Bill S4562-2013

Requires public elementary or secondary schools in cities with one million or more persons to provide breakfast and to allow students at the school to eat breakfast in his or her homeroom classroom

Requires public elementary or secondary schools in cities having a population of one million or more persons to provide breakfast for students qualifying for free breakfast in the school classrooms or in a location directly adjacent to the classrooms of such schools and to allow each student at the school to eat breakfast in his or her homeroom classroom during the homeroom period.

Details

Actions

  • Jan 8, 2014: REFERRED TO CITIES
  • Apr 10, 2013: REFERRED TO CITIES

Memo

BILL NUMBER:S4562

TITLE OF BILL: An act to require public elementary or secondary schools in cities having a population of one million or more persons to provide breakfast for students qualifying for free breakfast in the school classrooms or in a location directly adjacent to the classrooms of such schools and to allow each student at the school to eat breakfast in his or her homeroom classroom during the homeroom period

SUMMARY OF PROVISIONS:

Section One of this bill states that notwithstanding any law, rule or regulation to the contrary, every public elementary or secondary school in a city having a population of one million or more persons, shall provide breakfast for students qualifying, for free breakfast in school classrooms or in a location directly adjacent to the classrooms of such schools and allow each student at the school to eat breakfast in his or her homeroom classroom during the homeroom period regardless of whether or not the student is eligible for free breakfast.

EXISTING LAW:

New law.

JUSTIFICATION:

It is widely recognized that a healthy breakfast plays in vital role in boosting student academic performance. Indeed, since 2003. New York City has provided free breakfast to all public school students, regardless of income, generally in their school cafeterias before the school day begins. Since 2007, some City schools have offered free breakfast in the classroom during the first period instead. Nonetheless, thousands of low income New York City public school students are missing out on that free, nutritious breakfast because it is only available if they are able to arrive at school early and consume the meal in the cafeteria. According to the nonprofit Food Research and Action Center's report, "School Breakfast in America's Big Cities: School Year 2010-2011," New York City was the least effective of 23 urban school districts studied at reaching low-income students with school breakfast. Only 33.9% of those eligible for free or reduced-price lunch participated in the free breakfast program.

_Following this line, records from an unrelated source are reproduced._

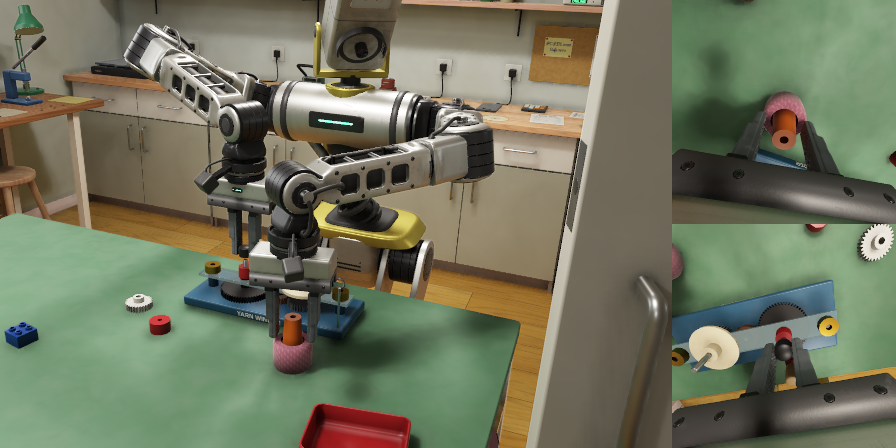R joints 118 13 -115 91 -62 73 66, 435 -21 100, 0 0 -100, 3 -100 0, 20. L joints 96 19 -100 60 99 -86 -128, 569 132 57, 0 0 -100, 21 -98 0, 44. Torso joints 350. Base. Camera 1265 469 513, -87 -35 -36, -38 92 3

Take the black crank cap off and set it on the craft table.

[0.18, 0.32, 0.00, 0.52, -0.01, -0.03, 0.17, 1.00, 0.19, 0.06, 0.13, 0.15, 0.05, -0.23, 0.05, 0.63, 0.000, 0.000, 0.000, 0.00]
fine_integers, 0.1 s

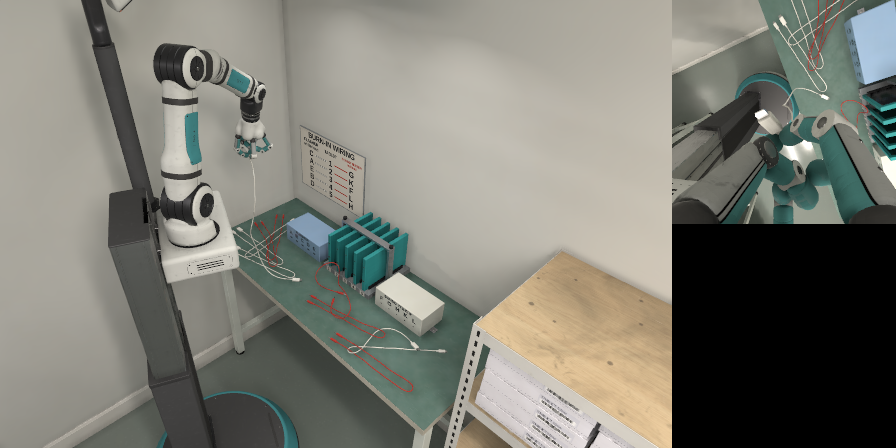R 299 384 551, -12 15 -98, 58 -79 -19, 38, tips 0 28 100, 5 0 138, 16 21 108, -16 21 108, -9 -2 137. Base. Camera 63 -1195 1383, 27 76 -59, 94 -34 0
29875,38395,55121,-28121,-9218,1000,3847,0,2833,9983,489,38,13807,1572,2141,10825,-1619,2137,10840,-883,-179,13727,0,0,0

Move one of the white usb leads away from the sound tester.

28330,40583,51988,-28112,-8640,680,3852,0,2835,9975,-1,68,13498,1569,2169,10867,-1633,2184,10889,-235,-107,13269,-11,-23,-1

This Legislation would widen the reach of New York City's free breakfast program by requiring the city's public elementary and secondary schools to provide free breakfast in school classrooms or in a location directly adjacent to them so that students may eat breakfast at their desks during homeroom or first period.

Enacting such legislation would not put an undue burden on New York City's budget. According to the same Food Research and Action Center report, if 70% of those eligible for free or reduced-price lunch had participated in the free breakfast program in 2010-11, New York City would have received 550,954,409 in annual additional federal funds and 193,785 additional students would have been served breakfast each school day.

In fact, all New York City public school principals currently have the option to provide free breakfast in their classrooms. However, Mayor Michael Bloomberg has declined to mandate that schools do so on the grounds that providing free breakfast in the classroom might increase childhood obesity. Many hunger and nutrition experts discount this concern. Extending free school breakfast to classrooms is enthusiastically supported by New York City Council Speaker Christine Quinn and U.S. Agriculture Secretary Torn Vilsack among many others. The New York Times Editorial. Board made the case for the policy in its May 6, 2013 editorial, "How to Start a Good School Day." State Legislative action is necessary to ensure that New York City schoolchildren get the good start to their school day that they need and deserve

LEGISLATIVE HISTORY:

New bill.

FISCAL IMPLICATIONS:

Minimal

LOCAL FISCAL IMPLICATIONS:

Minimal

EFFECTIVE DATE:

This act shall take effect immediately.


Text

STATE OF NEW YORK ________________________________________________________________________ 4562 2013-2014 Regular Sessions IN SENATE April 10, 2013 ___________
Introduced by Sen. HOYLMAN -- read twice and ordered printed, and when printed to be committed to the Committee on Cities AN ACT to require public elementary or secondary schools in cities having a population of one million or more persons to provide break- fast for students qualifying for free breakfast in the school class- rooms or in a location directly adjacent to the classrooms of such schools and to allow each student at the school to eat breakfast in his or her homeroom classroom during the homeroom period THE PEOPLE OF THE STATE OF NEW YORK, REPRESENTED IN SENATE AND ASSEM- BLY, DO ENACT AS FOLLOWS: Section 1. Notwithstanding any law, rule or regulation to the contra- ry, every public elementary or secondary school in a city having a popu- lation of one million or more persons, shall provide breakfast for students qualifying for free breakfast in the school classrooms or in a location directly adjacent to the classrooms of such schools and shall allow each student at the school to eat breakfast in his or her homeroom classroom during the homeroom period regardless of whether or not the student is eligible for free breakfast. S 2. This act shall take effect immediately.